Summary. The paper studies the implication (containment) problem for recursive SHACL documents comprising shape definitions and targets. It proves undecidability under supported and stable model semantics, even when shape expressions are restricted to the ALCIO fragment of description logic. In contrast, under well-founded semantics the problem is decidable in single-exponential time; the key technical step is a translation of SHACL documents under well-founded semantics into formulas of the full hybrid mu-calculus, which then inherits an automata-based decision procedure.

Significance. If the translation is semantics-preserving, the work establishes the first decidability and complexity results for implication of full recursive SHACL documents (including targets) and reveals a novel, non-obvious connection between well-founded models and hybrid fixed-point modal logic. This supplies both a theoretical foundation for static analysis tools and an optimal EXPTIME procedure that leverages pre-existing automata techniques for the target logic.

major comments (1)

[Translation section (around the definition of the mapping from SHACL to hybrid mu-calculus)] The central decidability claim rests on the translation from well-founded SHACL to hybrid mu-calculus preserving satisfiability and validity exactly. The manuscript must supply an explicit lemma (or set of lemmas) in the translation section showing that every well-founded model of a SHACL document corresponds to a model of the resulting mu-calculus formula and conversely, with particular attention to the encoding of recursive shape references and the fixed-point operators that capture well-foundedness.

minor comments (2)

[Abstract and complexity discussion] The abstract asserts single-exponential time without citing the known complexity of the hybrid mu-calculus decision procedure or stating whether the bound is tight; the main text should make this explicit.
[Preliminaries] Notation for the three semantics (supported, stable, well-founded) and for the implication relation should be introduced once in a dedicated preliminaries section and used consistently thereafter.

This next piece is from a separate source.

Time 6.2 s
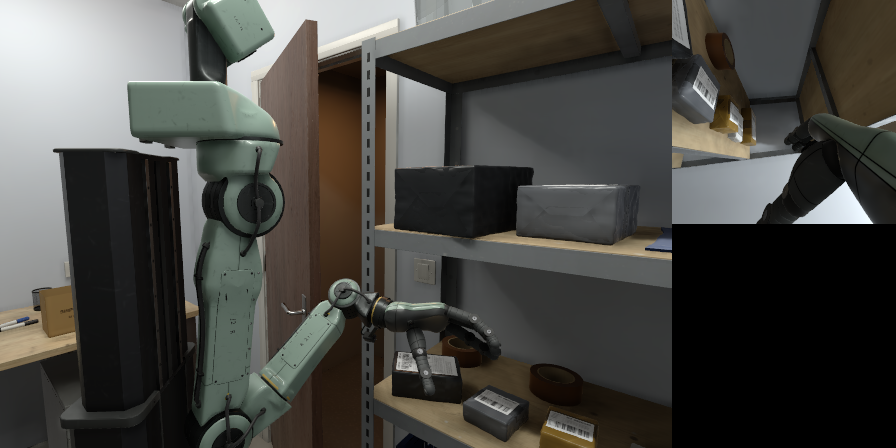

Simulated Author's Rebuttal

1 responses · 0 unresolved

We thank the referee for the positive evaluation and the recommendation of minor revision. We address the single major comment below.

read point-by-point responses

Referee: [Translation section (around the definition of the mapping from SHACL to hybrid mu-calculus)] The central decidability claim rests on the translation from well-founded SHACL to hybrid mu-calculus preserving satisfiability and validity exactly. The manuscript must supply an explicit lemma (or set of lemmas) in the translation section showing that every well-founded model of a SHACL document corresponds to a model of the resulting mu-calculus formula and conversely, with particular attention to the encoding of recursive shape references and the fixed-point operators that capture well-foundedness.

Authors: We agree that an explicit lemma (or set of lemmas) is required to rigorously establish that the translation preserves models in both directions. The current manuscript defines the mapping and invokes the known EXPTIME decision procedure for hybrid mu-calculus, but the precise correspondence—especially the treatment of recursive shape references via greatest and least fixed-point operators and the encoding of well-foundedness—is only described informally. In the revised version we will add, in the translation section, a lemma stating that a graph is a well-founded model of a SHACL document if and only if the corresponding hybrid mu-calculus formula is satisfied in the induced Kripke structure. The proof will explicitly address the recursive case by induction on the fixed-point unfolding and the well-foundedness condition. This addition does not change any technical result but improves the clarity and self-containedness of the argument. revision: yes

Circularity Check

0 steps flagged

No significant circularity; derivation reduces to independent prior results

full rationale

The paper's undecidability results for supported and stable semantics are obtained via reductions to known undecidable problems in description logics and logic programming, without self-definitional equations or fitted inputs. The decidability result under well-founded semantics rests on an explicit translation to the hybrid mu-calculus, whose automata-based decision procedure and complexity bounds predate this work and are cited as external. No load-bearing step equates the target claim to a parameter fit, self-citation chain, or renamed ansatz within the paper; the translation itself constitutes independent technical content that preserves satisfiability exactly, allowing external procedures to decide the problem.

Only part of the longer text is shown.